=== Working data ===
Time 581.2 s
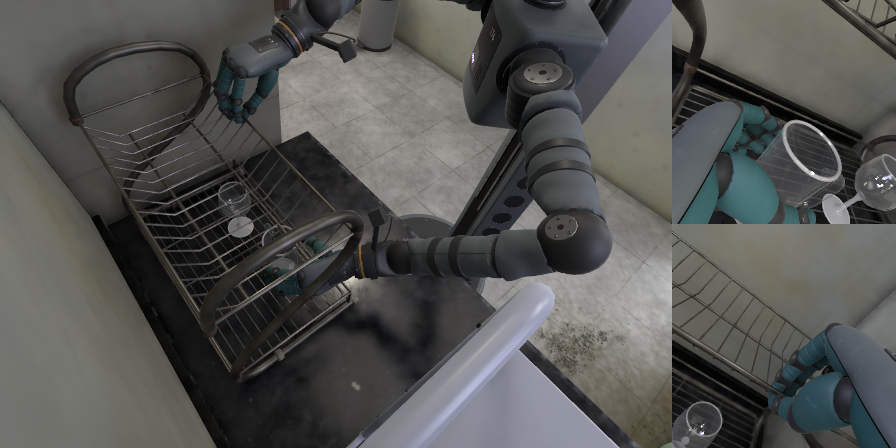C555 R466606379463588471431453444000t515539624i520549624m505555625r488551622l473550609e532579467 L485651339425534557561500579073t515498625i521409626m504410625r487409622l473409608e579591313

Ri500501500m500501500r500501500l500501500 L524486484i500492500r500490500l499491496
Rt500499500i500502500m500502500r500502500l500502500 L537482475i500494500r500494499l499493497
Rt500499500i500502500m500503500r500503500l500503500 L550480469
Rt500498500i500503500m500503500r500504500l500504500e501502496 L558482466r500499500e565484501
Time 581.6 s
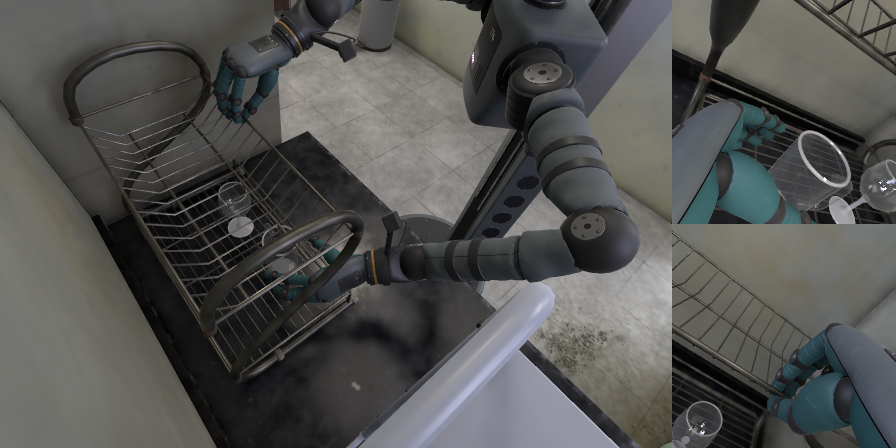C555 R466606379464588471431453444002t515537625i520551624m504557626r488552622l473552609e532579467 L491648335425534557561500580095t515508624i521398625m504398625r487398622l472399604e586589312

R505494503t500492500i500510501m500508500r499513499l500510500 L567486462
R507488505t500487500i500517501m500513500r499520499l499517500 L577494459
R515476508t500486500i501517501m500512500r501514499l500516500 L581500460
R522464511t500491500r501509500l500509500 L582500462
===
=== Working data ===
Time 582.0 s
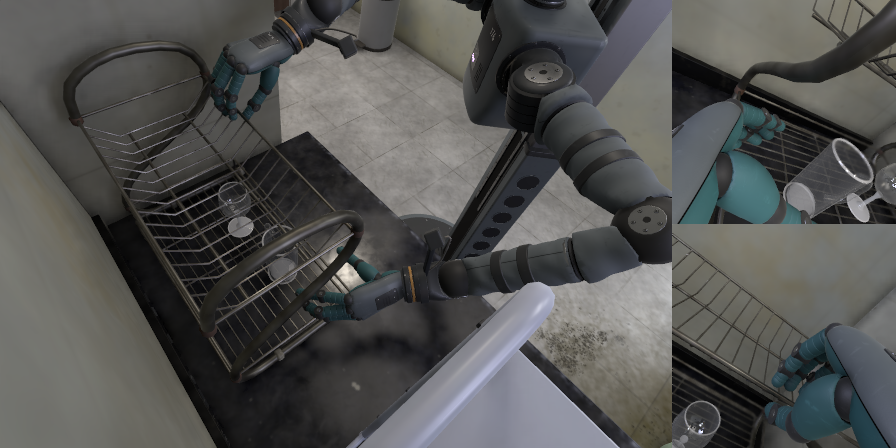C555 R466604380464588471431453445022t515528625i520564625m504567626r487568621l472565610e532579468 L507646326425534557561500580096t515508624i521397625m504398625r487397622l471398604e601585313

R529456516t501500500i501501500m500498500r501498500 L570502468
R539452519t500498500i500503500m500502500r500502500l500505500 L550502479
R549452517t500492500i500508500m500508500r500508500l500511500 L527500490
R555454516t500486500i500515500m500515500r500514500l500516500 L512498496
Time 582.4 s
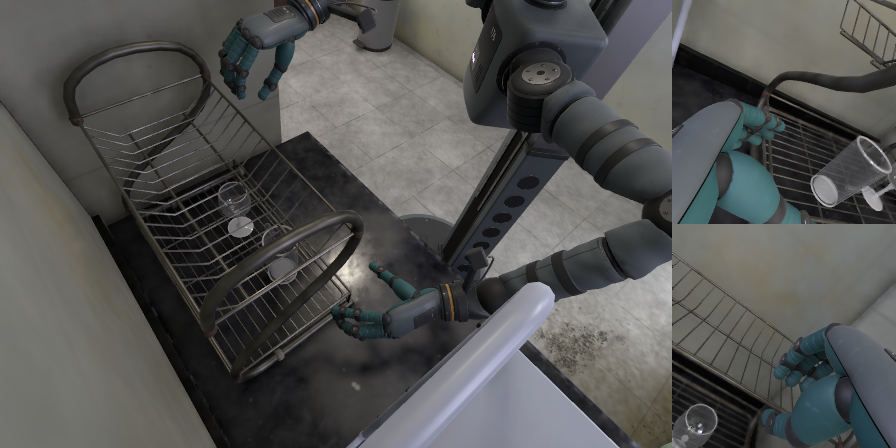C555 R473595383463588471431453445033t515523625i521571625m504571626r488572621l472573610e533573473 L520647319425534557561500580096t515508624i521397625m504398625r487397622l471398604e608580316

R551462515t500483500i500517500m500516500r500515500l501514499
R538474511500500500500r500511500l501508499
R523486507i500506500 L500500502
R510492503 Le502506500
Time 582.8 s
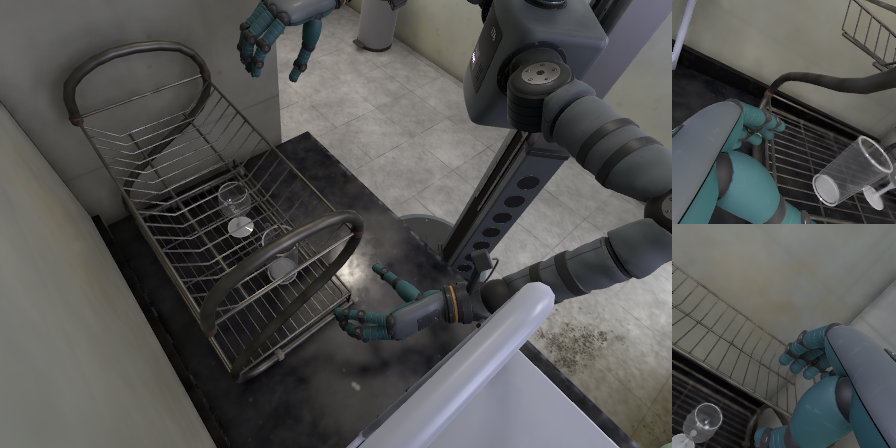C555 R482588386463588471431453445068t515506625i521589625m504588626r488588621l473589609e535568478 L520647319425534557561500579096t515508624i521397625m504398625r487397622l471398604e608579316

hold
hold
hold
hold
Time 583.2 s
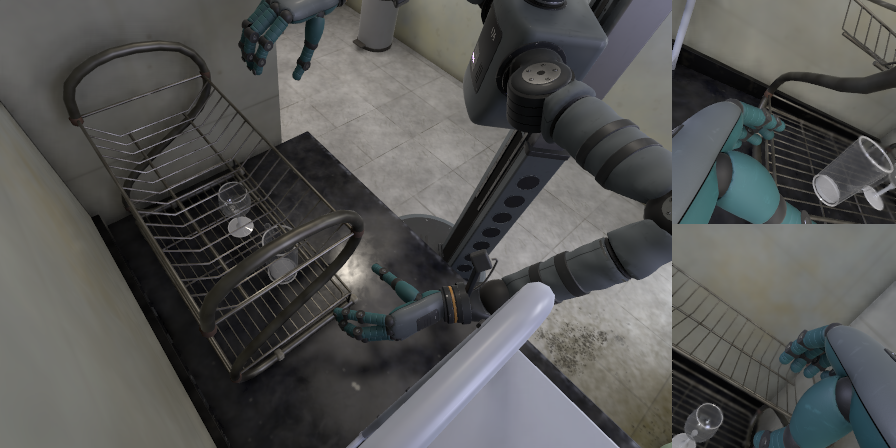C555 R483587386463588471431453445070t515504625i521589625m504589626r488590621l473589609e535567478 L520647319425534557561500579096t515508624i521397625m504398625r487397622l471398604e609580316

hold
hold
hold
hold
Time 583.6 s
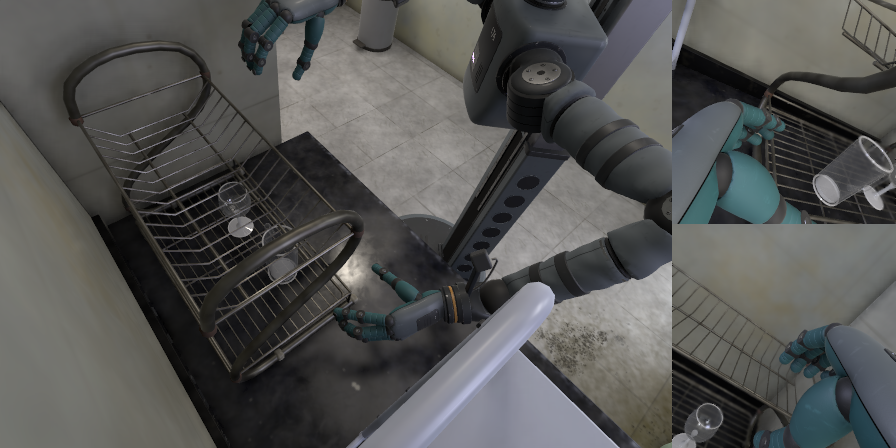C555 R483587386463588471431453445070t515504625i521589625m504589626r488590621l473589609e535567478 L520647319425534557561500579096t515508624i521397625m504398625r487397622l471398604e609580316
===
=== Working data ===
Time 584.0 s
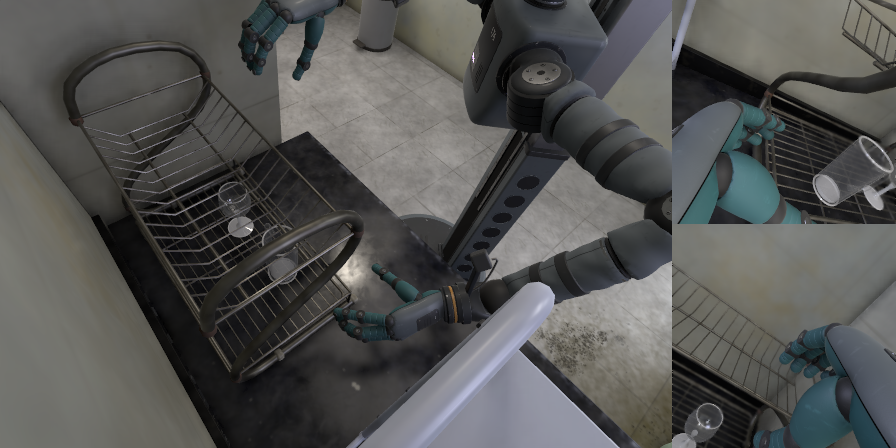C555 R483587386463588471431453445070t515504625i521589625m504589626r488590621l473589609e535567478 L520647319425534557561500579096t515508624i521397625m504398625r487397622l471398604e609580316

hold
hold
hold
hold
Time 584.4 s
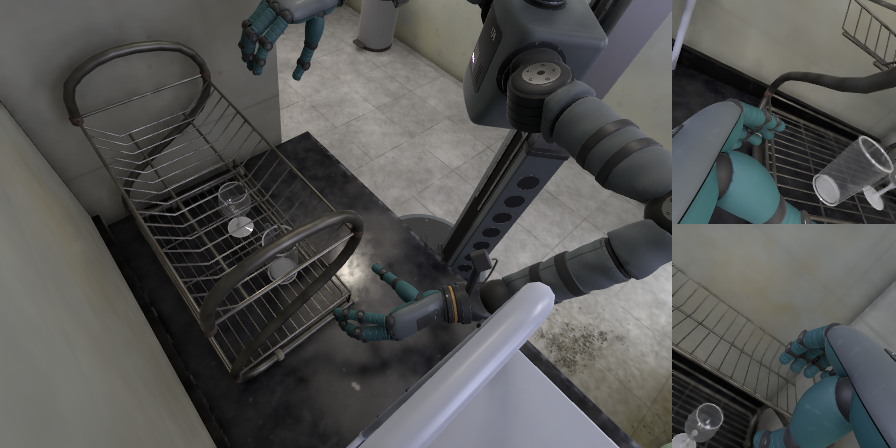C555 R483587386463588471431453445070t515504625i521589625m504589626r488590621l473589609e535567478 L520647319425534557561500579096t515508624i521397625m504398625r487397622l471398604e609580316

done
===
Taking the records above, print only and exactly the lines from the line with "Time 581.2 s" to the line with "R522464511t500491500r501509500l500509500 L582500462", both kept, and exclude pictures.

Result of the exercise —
Time 581.2 s
C555 R466606379463588471431453444000t515539624i520549624m505555625r488551622l473550609e532579467 L485651339425534557561500579073t515498625i521409626m504410625r487409622l473409608e579591313

Ri500501500m500501500r500501500l500501500 L524486484i500492500r500490500l499491496
Rt500499500i500502500m500502500r500502500l500502500 L537482475i500494500r500494499l499493497
Rt500499500i500502500m500503500r500503500l500503500 L550480469
Rt500498500i500503500m500503500r500504500l500504500e501502496 L558482466r500499500e565484501
Time 581.6 s
C555 R466606379464588471431453444002t515537625i520551624m504557626r488552622l473552609e532579467 L491648335425534557561500580095t515508624i521398625m504398625r487398622l472399604e586589312

R505494503t500492500i500510501m500508500r499513499l500510500 L567486462
R507488505t500487500i500517501m500513500r499520499l499517500 L577494459
R515476508t500486500i501517501m500512500r501514499l500516500 L581500460
R522464511t500491500r501509500l500509500 L582500462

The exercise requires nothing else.